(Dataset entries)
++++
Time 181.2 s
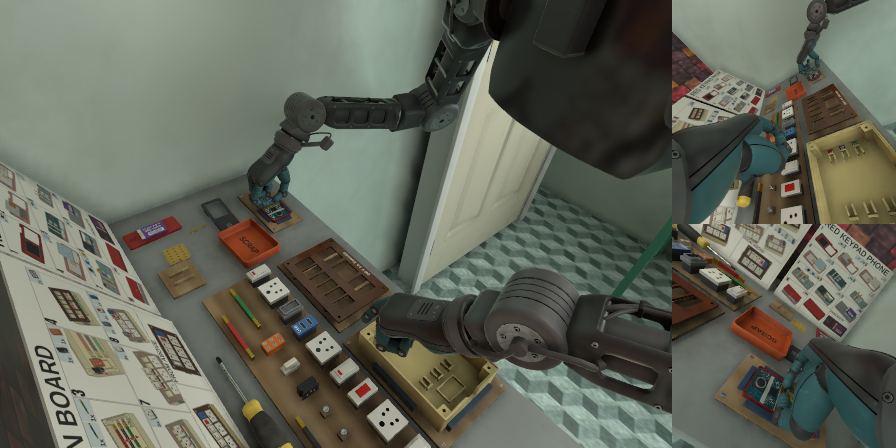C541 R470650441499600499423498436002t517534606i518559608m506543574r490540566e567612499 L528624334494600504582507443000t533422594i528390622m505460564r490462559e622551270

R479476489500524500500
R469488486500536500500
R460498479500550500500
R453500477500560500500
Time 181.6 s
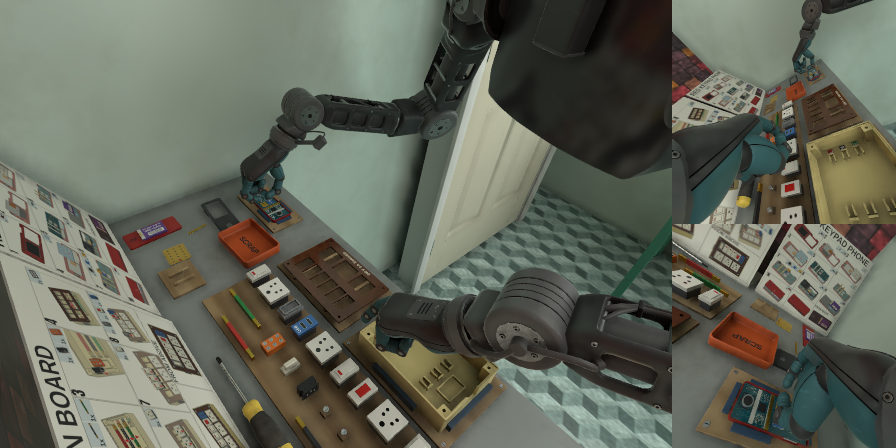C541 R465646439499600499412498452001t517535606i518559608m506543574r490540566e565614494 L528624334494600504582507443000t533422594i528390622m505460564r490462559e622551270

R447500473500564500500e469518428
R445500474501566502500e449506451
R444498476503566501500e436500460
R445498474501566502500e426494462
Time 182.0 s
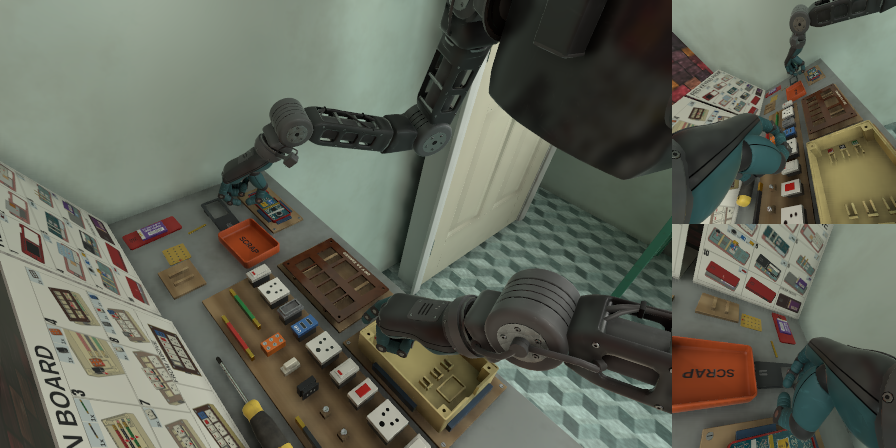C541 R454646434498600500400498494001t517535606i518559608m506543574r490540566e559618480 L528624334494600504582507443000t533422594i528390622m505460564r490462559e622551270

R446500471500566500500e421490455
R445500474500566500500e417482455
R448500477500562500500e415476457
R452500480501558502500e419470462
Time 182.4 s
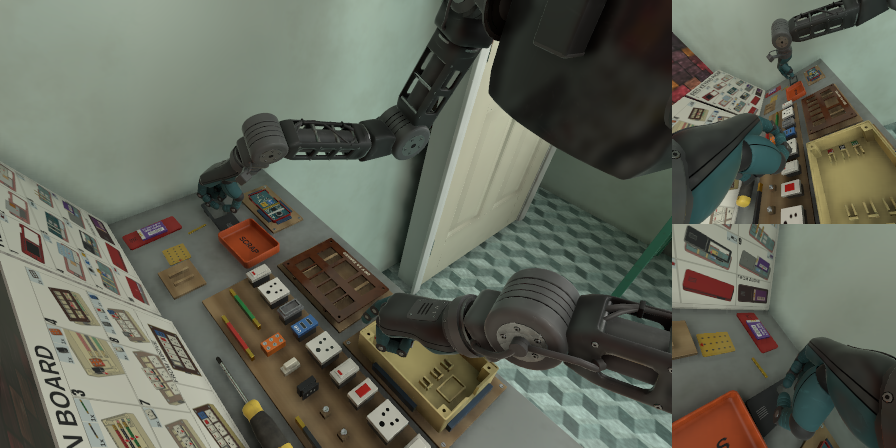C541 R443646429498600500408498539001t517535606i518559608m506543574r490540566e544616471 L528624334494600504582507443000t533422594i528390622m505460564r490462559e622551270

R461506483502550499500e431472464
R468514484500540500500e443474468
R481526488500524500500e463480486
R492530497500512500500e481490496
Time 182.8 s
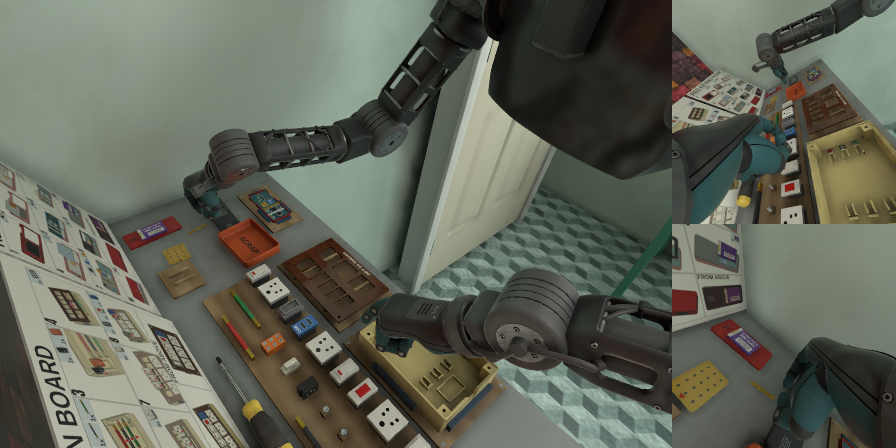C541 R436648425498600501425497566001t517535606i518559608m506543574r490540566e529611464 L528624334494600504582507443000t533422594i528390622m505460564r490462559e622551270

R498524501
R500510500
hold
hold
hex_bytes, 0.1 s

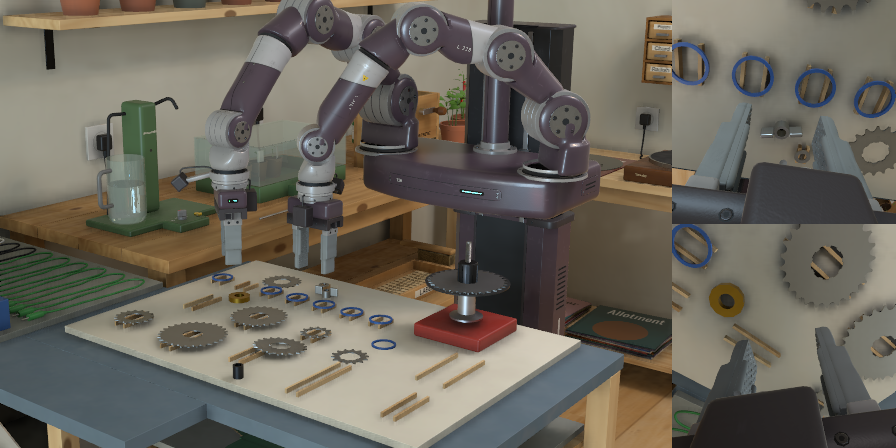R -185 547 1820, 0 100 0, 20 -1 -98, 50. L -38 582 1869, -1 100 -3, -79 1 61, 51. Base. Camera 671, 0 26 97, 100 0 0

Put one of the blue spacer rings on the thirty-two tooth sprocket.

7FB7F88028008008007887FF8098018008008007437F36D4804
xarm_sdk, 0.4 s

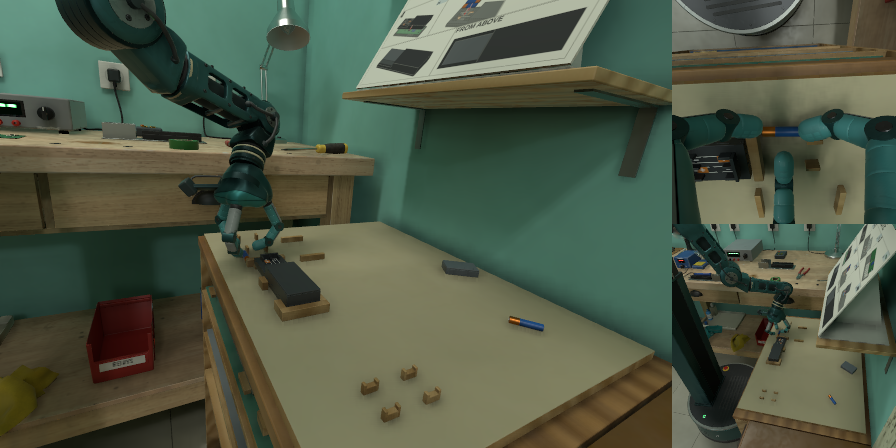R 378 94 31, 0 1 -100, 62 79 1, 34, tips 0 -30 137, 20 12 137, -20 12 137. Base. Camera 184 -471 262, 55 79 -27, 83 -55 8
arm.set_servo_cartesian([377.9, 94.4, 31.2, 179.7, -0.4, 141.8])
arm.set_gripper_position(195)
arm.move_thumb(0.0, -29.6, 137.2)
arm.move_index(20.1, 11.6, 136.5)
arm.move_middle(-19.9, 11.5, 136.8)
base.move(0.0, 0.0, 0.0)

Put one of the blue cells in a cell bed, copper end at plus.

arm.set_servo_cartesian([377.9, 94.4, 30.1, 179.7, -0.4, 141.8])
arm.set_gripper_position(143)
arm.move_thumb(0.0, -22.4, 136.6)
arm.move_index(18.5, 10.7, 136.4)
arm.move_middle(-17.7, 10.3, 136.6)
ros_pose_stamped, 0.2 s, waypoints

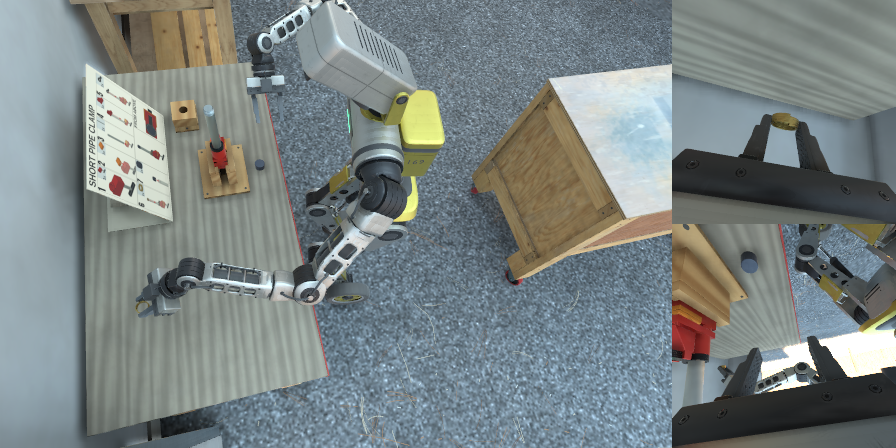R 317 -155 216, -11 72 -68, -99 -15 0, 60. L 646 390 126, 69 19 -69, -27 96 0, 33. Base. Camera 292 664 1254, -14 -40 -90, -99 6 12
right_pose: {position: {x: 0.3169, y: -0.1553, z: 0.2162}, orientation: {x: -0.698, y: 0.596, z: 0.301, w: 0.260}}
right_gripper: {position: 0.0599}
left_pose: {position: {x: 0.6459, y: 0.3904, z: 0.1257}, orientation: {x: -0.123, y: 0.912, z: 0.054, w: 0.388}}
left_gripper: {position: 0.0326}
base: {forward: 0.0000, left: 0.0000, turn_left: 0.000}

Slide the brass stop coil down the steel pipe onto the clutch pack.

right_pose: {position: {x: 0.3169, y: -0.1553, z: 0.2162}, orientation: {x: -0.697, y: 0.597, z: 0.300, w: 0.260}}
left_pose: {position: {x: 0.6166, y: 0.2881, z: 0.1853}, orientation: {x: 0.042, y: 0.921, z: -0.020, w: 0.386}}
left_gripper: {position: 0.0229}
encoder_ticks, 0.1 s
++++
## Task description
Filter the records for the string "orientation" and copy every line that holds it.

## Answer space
right_pose: {position: {x: 0.3169, y: -0.1553, z: 0.2162}, orientation: {x: -0.698, y: 0.596, z: 0.301, w: 0.260}}
left_pose: {position: {x: 0.6459, y: 0.3904, z: 0.1257}, orientation: {x: -0.123, y: 0.912, z: 0.054, w: 0.388}}
right_pose: {position: {x: 0.3169, y: -0.1553, z: 0.2162}, orientation: {x: -0.697, y: 0.597, z: 0.300, w: 0.260}}
left_pose: {position: {x: 0.6166, y: 0.2881, z: 0.1853}, orientation: {x: 0.042, y: 0.921, z: -0.020, w: 0.386}}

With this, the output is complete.